Boosting sustainability by going soya free

Supported by his ForFarmers Account Manager, Cornwall’s Chris Marshall has been successfully removing soya from his herd’s diets, without compromising yield or cow health.

Dairy Nutrition
Chris Marshall01 cropped - ForFarmers UK

Farming on the banks of the Camel estuary on the North Cornish coast in partnership with his father and brother, Chris Marshall has been striving to feed a diet without soya to his cows since January 2023.

Milking 220 cows of a three-way cross involving Montbeliardes, Swedish Reds and Holsteins, the herd averages around 8,500 litres at 4.3% butterfat and 3.6% protein, supplying Arla.

Grazing sits at the forefront of the operation and Chris aims to get cows out by mid-March, putting the feeder wagon away as soon as he can after winter for cows to make the most of the farm’s spring grazing, topped up with a bit of cake.

Leys contain a good mix of herbs, lucerne and clover, helping soil structure and giving a good root depth which is particularly helpful in the dry summers of this area of Cornwall. Cows are dry through the summer meaning the autumn rain and grass growth can be utilised effectively at a time it is needed.

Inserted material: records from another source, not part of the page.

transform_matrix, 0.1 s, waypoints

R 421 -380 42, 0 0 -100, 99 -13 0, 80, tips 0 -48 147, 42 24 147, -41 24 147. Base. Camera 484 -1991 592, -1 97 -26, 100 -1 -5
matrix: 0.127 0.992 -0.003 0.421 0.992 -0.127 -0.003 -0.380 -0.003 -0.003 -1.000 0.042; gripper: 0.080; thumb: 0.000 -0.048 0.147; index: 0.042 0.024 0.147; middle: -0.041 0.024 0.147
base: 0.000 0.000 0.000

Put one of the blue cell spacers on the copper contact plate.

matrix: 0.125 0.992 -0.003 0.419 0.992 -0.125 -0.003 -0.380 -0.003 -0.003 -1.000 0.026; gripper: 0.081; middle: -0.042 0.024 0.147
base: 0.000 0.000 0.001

Chris Marshall dairy herd resized square

Cows are housed in mid-October, or earlier if the weather is bad. They will come in on to a full TMR ration which will include maize, some whole crop, grass silage, homegrown wheat and a bit of rape and soya blend.

Chris Marshall says: “We started thinking about going soya-free probably around January of this year which came in-line with the Sustainability Incentive Model which Arla now follows. ForFarmers then launched the Footprint range of soya-free parlour cake this spring which was perfect timing for us. We are still using a soya blend at the moment but we are hoping to drop that later through the year.”

The herd was coming off a partial mixed ration at M+25 litres and moved straight from the Optima 16 cake to the Optima Footprint 105. This change saw a slight reduction in the crude protein but TDP remained the same. The overall cow diet was slightly reformulated, but Chris saw no change at all and was really pleased with the transition.

He says: “I think we have a responsibility to the environment and the world that we live in and by making things more sustainable for the future, we can move our business forward. We were worried there would be a loss in yields and negative impacts on cow health, but that hasn’t been the case. If the Footprint cake continues to be a success, we’ll look to reduce the amount of soya in the TMR.”

The rate of cake fed in the parlour changes throughout the year depending on grass yields, grass quality and also volumes of conserved forage. This is all put together in a ration by the Marshalls’ ForFarmers Account Manager, Matt Jenkin.

Chris Marshall cow resized cropped

Chris continues: “When we first started discussing going soya-free, Matt Jenkin talked to us about the Footprint soyafree cake and blends available. We felt the Footprint cake was the easiest place to start. In terms of incorporating cake into the diet, it was a straight swap and it’s been really simple and has gone very well.”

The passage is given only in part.